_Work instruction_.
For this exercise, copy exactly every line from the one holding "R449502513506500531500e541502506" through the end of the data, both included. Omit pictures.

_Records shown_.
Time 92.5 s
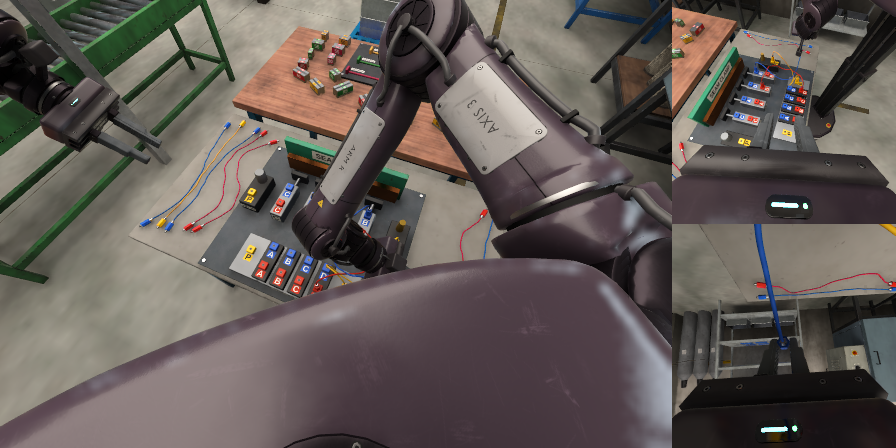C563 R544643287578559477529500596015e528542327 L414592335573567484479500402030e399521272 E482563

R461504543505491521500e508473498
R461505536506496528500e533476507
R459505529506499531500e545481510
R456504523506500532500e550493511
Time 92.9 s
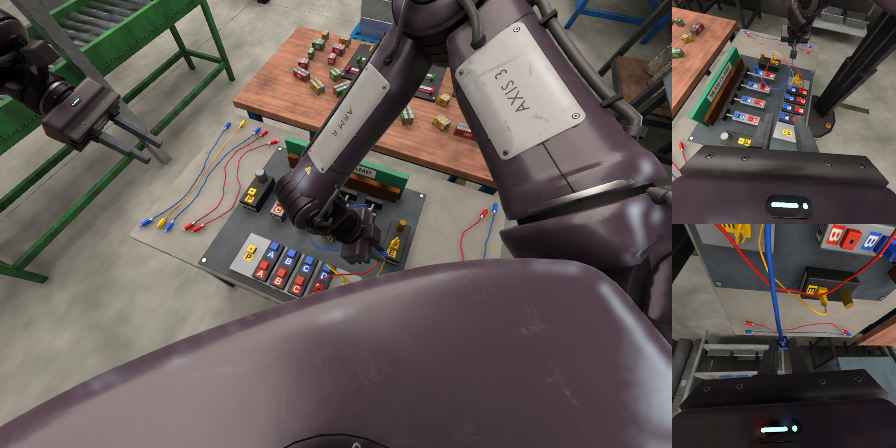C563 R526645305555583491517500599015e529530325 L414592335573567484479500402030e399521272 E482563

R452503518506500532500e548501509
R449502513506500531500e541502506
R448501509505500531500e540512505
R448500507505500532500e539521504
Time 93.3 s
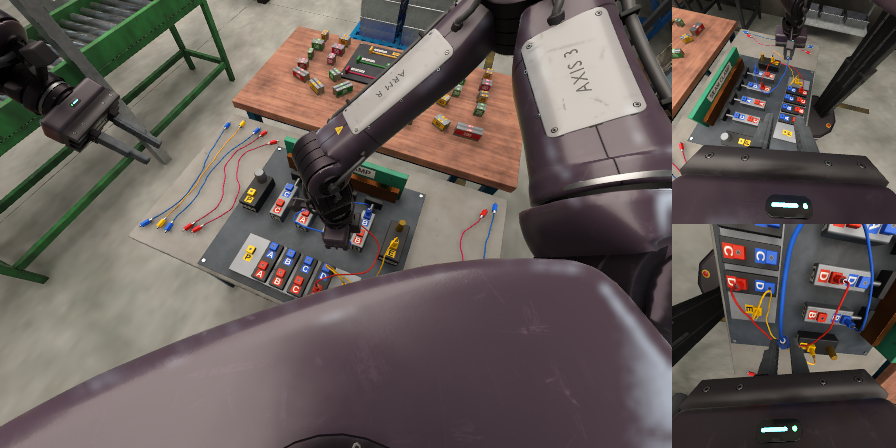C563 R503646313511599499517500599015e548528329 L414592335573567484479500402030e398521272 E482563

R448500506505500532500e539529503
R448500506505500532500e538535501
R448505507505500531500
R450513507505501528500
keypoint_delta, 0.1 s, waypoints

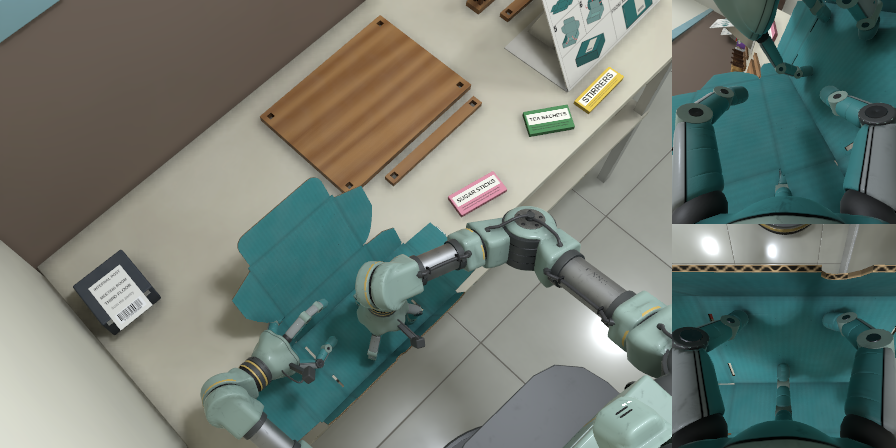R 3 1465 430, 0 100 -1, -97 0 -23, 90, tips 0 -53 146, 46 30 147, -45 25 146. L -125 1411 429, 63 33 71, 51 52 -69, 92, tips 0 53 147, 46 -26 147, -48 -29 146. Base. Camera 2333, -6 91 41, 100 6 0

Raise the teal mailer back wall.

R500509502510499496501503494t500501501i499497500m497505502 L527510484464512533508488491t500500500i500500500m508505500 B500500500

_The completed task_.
R449502513506500531500e541502506
R448501509505500531500e540512505
R448500507505500532500e539521504
Time 93.3 s
C563 R503646313511599499517500599015e548528329 L414592335573567484479500402030e398521272 E482563

R448500506505500532500e539529503
R448500506505500532500e538535501
R448505507505500531500
R450513507505501528500
keypoint_delta, 0.1 s, waypoints

R 3 1465 430, 0 100 -1, -97 0 -23, 90, tips 0 -53 146, 46 30 147, -45 25 146. L -125 1411 429, 63 33 71, 51 52 -69, 92, tips 0 53 147, 46 -26 147, -48 -29 146. Base. Camera 2333, -6 91 41, 100 6 0

Raise the teal mailer back wall.

R500509502510499496501503494t500501501i499497500m497505502 L527510484464512533508488491t500500500i500500500m508505500 B500500500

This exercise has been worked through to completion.